KAVU-TV was established in 1982 as the second full-service TV station in Victoria. In 1989, a bank that came to have financial interests in KAVU and its primary competitor, KVCT, consolidated the two stations' assets into KAVU-TV and spun off the other station. In the 1990s, 2000s, and 2010s, KAVU-TV's owners expanded with additional low-power TV stations, creating the Victoria Television Group, which provides all major over-the-air television service to the city in a seven-station cluster that is the only known combination of the five major English and two Spanish networks in the United States, and also houses the area's only TV news department.
In February 1969, the FCC granted a construction permit to John J. "Joe" Tibiletti, owner of radio station KTXN-FM, for a channel 25 television station—which applied for the KAVU-TV call letters. Tibiletti had pushed for the commission to assign a second channel to Victoria in 1963. Initially promising to operate a full-service station with possible network affiliation, Tibiletti sold the unbuilt construction permit to K-SIX Television, owners of Corpus Christi station KZTV, in 1971. The sale was never closed, and the commission dismissed Tibiletti's application for more time to build in 1974.
Interest around channel 25 arose again at the end of the 1970s. Two groups sought translators: Corpus Christi public television station KEDT and a husband and wife who proposed to rebroadcast KWEX-TV in San Antonio. By December 1980, however, an application for a new full-service television station on channel 25 had taken precedence, from Community Broadcasting of Coastal Bend, owned by the Constant family: Dr. George and his wife Ruth. This third filing snarled KEDT's plans to expand, even though the commission had granted a construction permit, because a grant of the Community Broadcasting application would bump KEDT's translator to another channel and created uncertainty around the investment; the South Texas Educational Broadcasting Council, owner of KEDT, sought to have channel 25 reserved for noncommercial use.
In September, the FCC awarded a construction permit to Community Broadcasting, which declared its intention to be on the air by July 4, 1982, preferably as a CBS affiliate. Selecting the call letters KAVU-TV, as had Tibiletti in 1969, the station signed an affiliation contract with NBC and began broadcasting July 21, 1982. The studios on Navarro Road, still used by the Victoria Television Group, had previously housed a Devereux Foundation school run by founder Dr. George Constant.
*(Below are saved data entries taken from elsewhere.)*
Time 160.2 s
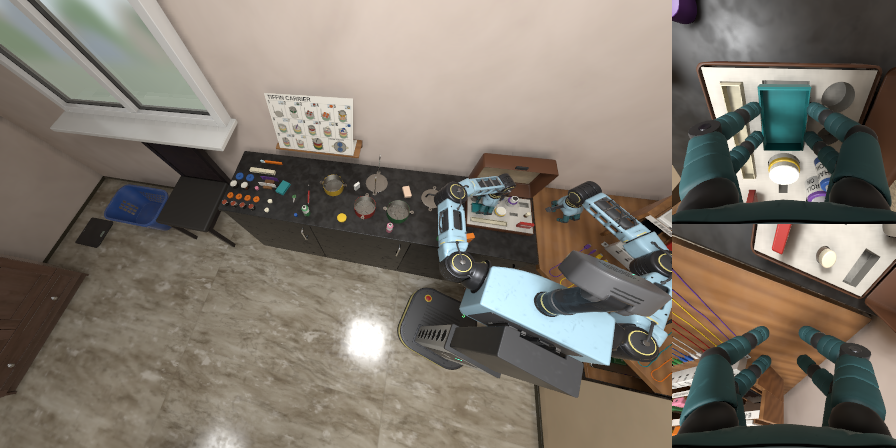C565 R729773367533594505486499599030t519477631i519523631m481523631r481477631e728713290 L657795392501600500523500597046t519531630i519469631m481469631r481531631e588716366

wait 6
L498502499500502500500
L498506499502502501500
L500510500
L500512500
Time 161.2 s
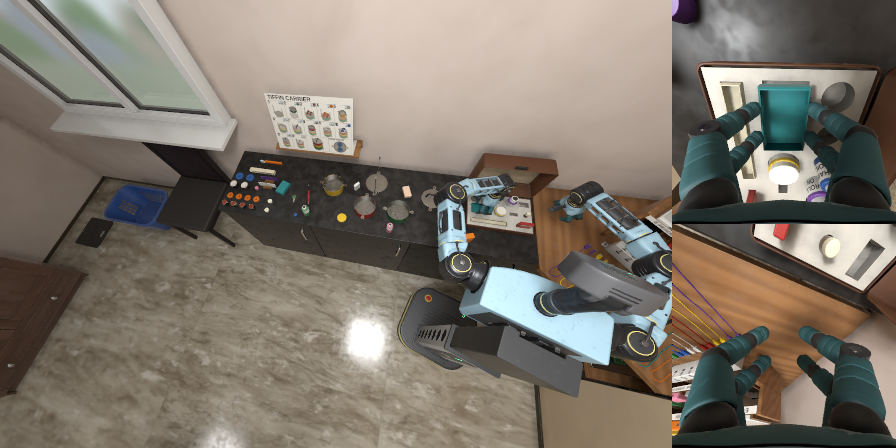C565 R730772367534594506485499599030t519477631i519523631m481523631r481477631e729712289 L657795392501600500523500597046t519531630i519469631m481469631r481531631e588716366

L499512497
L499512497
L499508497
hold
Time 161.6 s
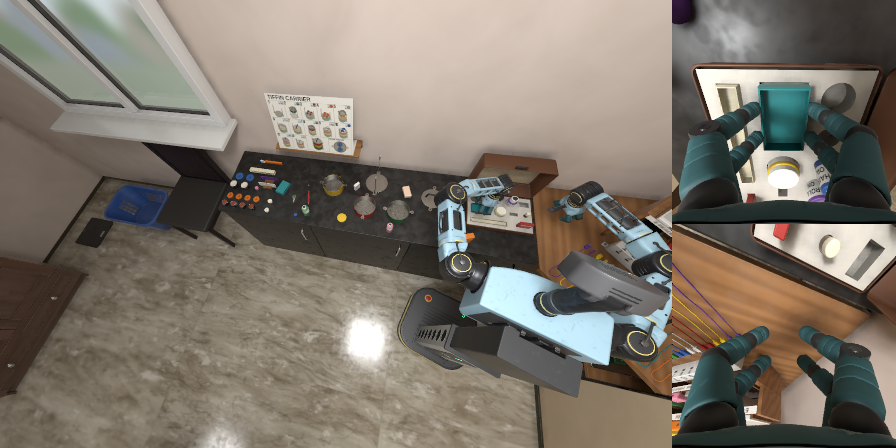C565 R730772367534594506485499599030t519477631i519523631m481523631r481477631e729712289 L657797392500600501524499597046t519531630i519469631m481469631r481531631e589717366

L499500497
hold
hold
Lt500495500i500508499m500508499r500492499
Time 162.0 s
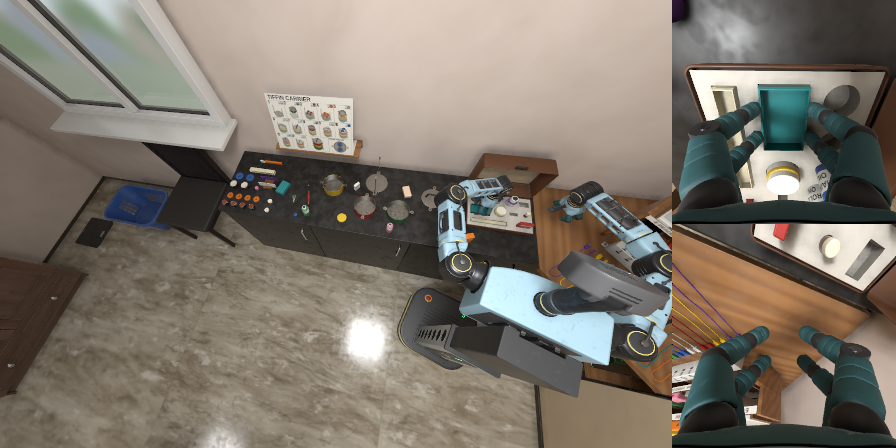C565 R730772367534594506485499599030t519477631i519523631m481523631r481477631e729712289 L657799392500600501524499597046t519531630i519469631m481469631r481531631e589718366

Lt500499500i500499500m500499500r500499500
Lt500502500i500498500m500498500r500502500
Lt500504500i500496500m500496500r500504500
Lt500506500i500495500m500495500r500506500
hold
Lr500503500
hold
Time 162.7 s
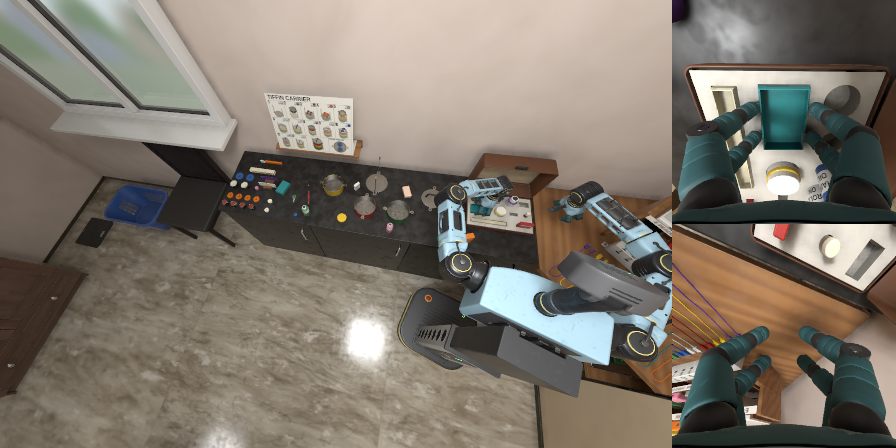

Several years after launching, a dispute emerged affecting Community Broadcasting of Coastal Bend, rooted in a promissory note that was issued in March 1983 in order for new investors to buy into the station. In October 1987, the First Victoria National Bank sued channel 25, claiming that KAVU-TV investors had made false statements and misrepresentations in a suit they had filed against the bank two years prior. The station claimed the bank charged excessively high rates as part of its enforcement of what it called an illegal contract. Even as the litigation between KAVU-TV and the bank remained under a gag order, further issues arose when former general manager Richard Lee French, who owned 10.9 percent of the company, filed a challenge to its license renewal the next year. (The FCC denied the challenge, though French continued to contest several later actions.)
First Victoria filed in April 1989 to have the license transferred to it, a condition of a settlement in state court. Litigation remained pending in a parallel federal case.
In a late July status report in the federal case, which included one of French's filings, First Victoria's planned course of action was revealed, significantly altering the television landscape in Victoria. In addition to KAVU-TV, the bank also held a corporate interest in the ownership of KVCT, its direct competitor; the bank planned to consolidate the two stations, sell KAVU-TV to Withers Broadcasting as the only commercial television station in the market, and convert KVCT into a noncommercially operated outlet. The judge in the federal case would find that the sale to the bank violated the settlement of the state suit; as a result, he also ordered KAVU-TV to pay $28,000 in unpaid royalties to ASCAP.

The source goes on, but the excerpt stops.